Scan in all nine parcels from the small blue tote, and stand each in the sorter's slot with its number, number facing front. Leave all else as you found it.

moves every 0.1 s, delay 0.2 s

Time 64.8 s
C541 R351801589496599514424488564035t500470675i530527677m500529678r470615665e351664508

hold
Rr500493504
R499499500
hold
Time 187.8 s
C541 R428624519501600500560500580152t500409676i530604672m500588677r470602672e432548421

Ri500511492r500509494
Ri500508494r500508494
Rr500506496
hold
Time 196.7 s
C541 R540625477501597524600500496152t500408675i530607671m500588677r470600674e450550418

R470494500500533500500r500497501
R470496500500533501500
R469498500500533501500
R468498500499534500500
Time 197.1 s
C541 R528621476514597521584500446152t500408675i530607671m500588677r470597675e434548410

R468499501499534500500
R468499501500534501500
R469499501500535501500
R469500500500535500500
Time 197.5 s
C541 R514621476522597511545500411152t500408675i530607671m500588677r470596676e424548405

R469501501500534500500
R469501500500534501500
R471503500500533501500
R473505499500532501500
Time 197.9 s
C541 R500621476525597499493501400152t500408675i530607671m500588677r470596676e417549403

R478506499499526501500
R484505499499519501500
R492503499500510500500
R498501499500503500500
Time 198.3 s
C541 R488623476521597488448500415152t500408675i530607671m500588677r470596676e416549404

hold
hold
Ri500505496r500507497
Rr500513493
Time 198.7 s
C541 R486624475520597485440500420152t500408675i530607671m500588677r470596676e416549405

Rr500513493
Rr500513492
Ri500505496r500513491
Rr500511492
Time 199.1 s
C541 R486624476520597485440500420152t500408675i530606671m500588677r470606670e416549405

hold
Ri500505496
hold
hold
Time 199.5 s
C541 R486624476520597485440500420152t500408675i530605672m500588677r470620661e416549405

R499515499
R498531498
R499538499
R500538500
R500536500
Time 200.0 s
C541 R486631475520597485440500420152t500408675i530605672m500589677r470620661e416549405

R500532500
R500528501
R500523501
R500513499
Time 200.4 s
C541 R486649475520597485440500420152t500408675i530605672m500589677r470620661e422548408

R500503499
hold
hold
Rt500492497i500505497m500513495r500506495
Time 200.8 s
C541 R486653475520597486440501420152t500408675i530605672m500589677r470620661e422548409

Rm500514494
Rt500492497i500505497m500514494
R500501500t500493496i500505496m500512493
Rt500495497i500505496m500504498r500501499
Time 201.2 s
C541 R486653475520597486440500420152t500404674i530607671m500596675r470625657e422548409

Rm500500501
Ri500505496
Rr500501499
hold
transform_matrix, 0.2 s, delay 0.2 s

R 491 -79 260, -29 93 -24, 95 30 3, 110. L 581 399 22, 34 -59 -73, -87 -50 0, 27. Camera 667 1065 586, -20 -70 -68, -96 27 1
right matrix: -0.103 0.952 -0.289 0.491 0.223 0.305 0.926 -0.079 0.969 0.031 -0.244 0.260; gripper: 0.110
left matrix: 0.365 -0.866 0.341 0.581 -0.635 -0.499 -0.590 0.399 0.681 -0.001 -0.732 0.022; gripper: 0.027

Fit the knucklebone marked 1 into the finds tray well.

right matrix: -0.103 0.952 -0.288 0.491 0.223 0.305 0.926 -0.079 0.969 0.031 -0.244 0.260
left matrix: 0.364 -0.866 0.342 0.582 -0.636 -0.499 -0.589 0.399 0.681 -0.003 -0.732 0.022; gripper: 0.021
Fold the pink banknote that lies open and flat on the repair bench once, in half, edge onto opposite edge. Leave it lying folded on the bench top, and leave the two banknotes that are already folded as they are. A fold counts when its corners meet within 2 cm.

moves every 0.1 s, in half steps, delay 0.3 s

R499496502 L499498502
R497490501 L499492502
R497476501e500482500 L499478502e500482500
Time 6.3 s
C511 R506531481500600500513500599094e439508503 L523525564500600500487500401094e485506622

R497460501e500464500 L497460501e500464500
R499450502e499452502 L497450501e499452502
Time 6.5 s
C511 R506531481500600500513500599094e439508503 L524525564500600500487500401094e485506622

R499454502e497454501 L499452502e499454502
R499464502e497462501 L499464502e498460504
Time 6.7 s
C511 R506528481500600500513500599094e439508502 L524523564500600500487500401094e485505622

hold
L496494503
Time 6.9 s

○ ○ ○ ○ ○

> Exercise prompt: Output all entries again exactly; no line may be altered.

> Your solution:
Scan in all nine parcels from the small blue tote, and stand each in the sorter's slot with its number, number facing front. Leave all else as you found it.

moves every 0.1 s, delay 0.2 s

Time 64.8 s
C541 R351801589496599514424488564035t500470675i530527677m500529678r470615665e351664508

hold
Rr500493504
R499499500
hold
Time 187.8 s
C541 R428624519501600500560500580152t500409676i530604672m500588677r470602672e432548421

Ri500511492r500509494
Ri500508494r500508494
Rr500506496
hold
Time 196.7 s
C541 R540625477501597524600500496152t500408675i530607671m500588677r470600674e450550418

R470494500500533500500r500497501
R470496500500533501500
R469498500500533501500
R468498500499534500500
Time 197.1 s
C541 R528621476514597521584500446152t500408675i530607671m500588677r470597675e434548410

R468499501499534500500
R468499501500534501500
R469499501500535501500
R469500500500535500500
Time 197.5 s
C541 R514621476522597511545500411152t500408675i530607671m500588677r470596676e424548405

R469501501500534500500
R469501500500534501500
R471503500500533501500
R473505499500532501500
Time 197.9 s
C541 R500621476525597499493501400152t500408675i530607671m500588677r470596676e417549403

R478506499499526501500
R484505499499519501500
R492503499500510500500
R498501499500503500500
Time 198.3 s
C541 R488623476521597488448500415152t500408675i530607671m500588677r470596676e416549404

hold
hold
Ri500505496r500507497
Rr500513493
Time 198.7 s
C541 R486624475520597485440500420152t500408675i530607671m500588677r470596676e416549405

Rr500513493
Rr500513492
Ri500505496r500513491
Rr500511492
Time 199.1 s
C541 R486624476520597485440500420152t500408675i530606671m500588677r470606670e416549405

hold
Ri500505496
hold
hold
Time 199.5 s
C541 R486624476520597485440500420152t500408675i530605672m500588677r470620661e416549405

R499515499
R498531498
R499538499
R500538500
R500536500
Time 200.0 s
C541 R486631475520597485440500420152t500408675i530605672m500589677r470620661e416549405

R500532500
R500528501
R500523501
R500513499
Time 200.4 s
C541 R486649475520597485440500420152t500408675i530605672m500589677r470620661e422548408

R500503499
hold
hold
Rt500492497i500505497m500513495r500506495
Time 200.8 s
C541 R486653475520597486440501420152t500408675i530605672m500589677r470620661e422548409

Rm500514494
Rt500492497i500505497m500514494
R500501500t500493496i500505496m500512493
Rt500495497i500505496m500504498r500501499
Time 201.2 s
C541 R486653475520597486440500420152t500404674i530607671m500596675r470625657e422548409

Rm500500501
Ri500505496
Rr500501499
hold
transform_matrix, 0.2 s, delay 0.2 s

R 491 -79 260, -29 93 -24, 95 30 3, 110. L 581 399 22, 34 -59 -73, -87 -50 0, 27. Camera 667 1065 586, -20 -70 -68, -96 27 1
right matrix: -0.103 0.952 -0.289 0.491 0.223 0.305 0.926 -0.079 0.969 0.031 -0.244 0.260; gripper: 0.110
left matrix: 0.365 -0.866 0.341 0.581 -0.635 -0.499 -0.590 0.399 0.681 -0.001 -0.732 0.022; gripper: 0.027

Fit the knucklebone marked 1 into the finds tray well.

right matrix: -0.103 0.952 -0.288 0.491 0.223 0.305 0.926 -0.079 0.969 0.031 -0.244 0.260
left matrix: 0.364 -0.866 0.342 0.582 -0.636 -0.499 -0.589 0.399 0.681 -0.003 -0.732 0.022; gripper: 0.021
Fold the pink banknote that lies open and flat on the repair bench once, in half, edge onto opposite edge. Leave it lying folded on the bench top, and leave the two banknotes that are already folded as they are. A fold counts when its corners meet within 2 cm.

moves every 0.1 s, in half steps, delay 0.3 s

R499496502 L499498502
R497490501 L499492502
R497476501e500482500 L499478502e500482500
Time 6.3 s
C511 R506531481500600500513500599094e439508503 L523525564500600500487500401094e485506622

R497460501e500464500 L497460501e500464500
R499450502e499452502 L497450501e499452502
Time 6.5 s
C511 R506531481500600500513500599094e439508503 L524525564500600500487500401094e485506622

R499454502e497454501 L499452502e499454502
R499464502e497462501 L499464502e498460504
Time 6.7 s
C511 R506528481500600500513500599094e439508502 L524523564500600500487500401094e485505622

hold
L496494503
Time 6.9 s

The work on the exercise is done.